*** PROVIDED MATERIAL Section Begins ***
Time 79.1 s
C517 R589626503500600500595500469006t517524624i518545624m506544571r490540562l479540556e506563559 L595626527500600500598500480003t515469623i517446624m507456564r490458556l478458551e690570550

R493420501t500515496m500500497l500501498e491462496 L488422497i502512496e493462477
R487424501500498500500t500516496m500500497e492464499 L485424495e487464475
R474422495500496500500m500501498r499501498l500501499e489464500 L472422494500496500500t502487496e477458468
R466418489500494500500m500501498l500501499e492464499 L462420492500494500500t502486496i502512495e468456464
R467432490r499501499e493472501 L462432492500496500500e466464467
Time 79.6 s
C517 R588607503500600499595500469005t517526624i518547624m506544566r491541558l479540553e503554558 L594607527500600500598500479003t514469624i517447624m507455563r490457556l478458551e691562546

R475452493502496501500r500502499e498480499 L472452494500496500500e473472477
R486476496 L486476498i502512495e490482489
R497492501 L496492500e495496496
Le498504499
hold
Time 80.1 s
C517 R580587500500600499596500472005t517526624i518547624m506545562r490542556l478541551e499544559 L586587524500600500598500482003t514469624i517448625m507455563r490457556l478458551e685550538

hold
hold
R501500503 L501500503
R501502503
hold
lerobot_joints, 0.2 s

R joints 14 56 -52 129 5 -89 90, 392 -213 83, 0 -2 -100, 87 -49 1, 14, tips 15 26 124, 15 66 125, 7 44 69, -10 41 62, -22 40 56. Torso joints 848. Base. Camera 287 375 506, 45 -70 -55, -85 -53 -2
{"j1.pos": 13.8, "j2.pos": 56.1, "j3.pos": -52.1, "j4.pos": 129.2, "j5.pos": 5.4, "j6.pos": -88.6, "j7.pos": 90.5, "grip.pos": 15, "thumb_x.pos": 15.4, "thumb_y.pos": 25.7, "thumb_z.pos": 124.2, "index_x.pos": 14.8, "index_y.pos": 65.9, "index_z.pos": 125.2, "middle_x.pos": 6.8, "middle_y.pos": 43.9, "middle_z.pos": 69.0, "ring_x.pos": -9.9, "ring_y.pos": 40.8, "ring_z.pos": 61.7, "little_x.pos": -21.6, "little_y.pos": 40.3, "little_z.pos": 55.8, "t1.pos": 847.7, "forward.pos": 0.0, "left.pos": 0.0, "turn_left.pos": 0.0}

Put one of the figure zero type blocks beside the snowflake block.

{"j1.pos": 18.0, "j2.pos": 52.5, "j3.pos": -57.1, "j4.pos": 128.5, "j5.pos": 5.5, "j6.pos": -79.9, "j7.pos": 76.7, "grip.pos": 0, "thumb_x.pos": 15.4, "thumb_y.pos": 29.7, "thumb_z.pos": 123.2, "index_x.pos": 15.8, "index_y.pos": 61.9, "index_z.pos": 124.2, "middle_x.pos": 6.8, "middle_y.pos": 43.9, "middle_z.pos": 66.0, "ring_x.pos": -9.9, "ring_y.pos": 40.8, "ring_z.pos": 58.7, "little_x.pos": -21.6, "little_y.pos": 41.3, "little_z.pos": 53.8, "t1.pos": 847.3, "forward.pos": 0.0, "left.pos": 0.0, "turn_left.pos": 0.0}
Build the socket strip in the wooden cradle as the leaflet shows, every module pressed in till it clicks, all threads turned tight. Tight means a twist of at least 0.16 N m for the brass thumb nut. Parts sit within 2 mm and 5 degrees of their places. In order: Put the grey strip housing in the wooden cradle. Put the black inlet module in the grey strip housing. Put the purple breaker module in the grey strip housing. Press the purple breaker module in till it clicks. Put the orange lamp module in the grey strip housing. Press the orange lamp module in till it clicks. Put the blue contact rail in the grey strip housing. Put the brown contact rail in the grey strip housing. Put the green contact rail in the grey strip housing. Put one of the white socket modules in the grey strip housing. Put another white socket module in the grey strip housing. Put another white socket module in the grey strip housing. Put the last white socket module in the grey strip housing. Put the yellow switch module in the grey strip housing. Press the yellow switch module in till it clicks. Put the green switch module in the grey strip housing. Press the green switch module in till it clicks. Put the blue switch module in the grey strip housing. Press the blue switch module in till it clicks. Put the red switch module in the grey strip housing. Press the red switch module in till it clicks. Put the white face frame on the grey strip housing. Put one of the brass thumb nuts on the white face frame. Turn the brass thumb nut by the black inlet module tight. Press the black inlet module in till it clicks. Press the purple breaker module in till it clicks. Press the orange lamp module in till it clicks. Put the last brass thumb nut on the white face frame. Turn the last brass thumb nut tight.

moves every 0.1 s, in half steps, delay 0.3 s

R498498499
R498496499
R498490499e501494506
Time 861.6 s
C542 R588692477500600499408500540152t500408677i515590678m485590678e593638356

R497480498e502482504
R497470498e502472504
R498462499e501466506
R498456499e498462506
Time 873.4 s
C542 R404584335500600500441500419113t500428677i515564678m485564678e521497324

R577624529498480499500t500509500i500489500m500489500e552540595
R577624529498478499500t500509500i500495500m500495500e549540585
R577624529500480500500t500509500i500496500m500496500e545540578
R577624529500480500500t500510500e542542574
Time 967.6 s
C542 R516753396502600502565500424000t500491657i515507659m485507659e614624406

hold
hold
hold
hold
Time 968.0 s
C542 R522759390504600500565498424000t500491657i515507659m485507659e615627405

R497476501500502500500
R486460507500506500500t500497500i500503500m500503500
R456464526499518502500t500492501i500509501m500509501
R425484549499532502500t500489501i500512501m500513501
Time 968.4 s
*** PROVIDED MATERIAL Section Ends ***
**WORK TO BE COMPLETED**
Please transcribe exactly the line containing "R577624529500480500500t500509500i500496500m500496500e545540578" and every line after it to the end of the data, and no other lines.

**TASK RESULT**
R577624529500480500500t500509500i500496500m500496500e545540578
R577624529500480500500t500510500e542542574
Time 967.6 s
C542 R516753396502600502565500424000t500491657i515507659m485507659e614624406

hold
hold
hold
hold
Time 968.0 s
C542 R522759390504600500565498424000t500491657i515507659m485507659e615627405

R497476501500502500500
R486460507500506500500t500497500i500503500m500503500
R456464526499518502500t500492501i500509501m500509501
R425484549499532502500t500489501i500512501m500513501
Time 968.4 s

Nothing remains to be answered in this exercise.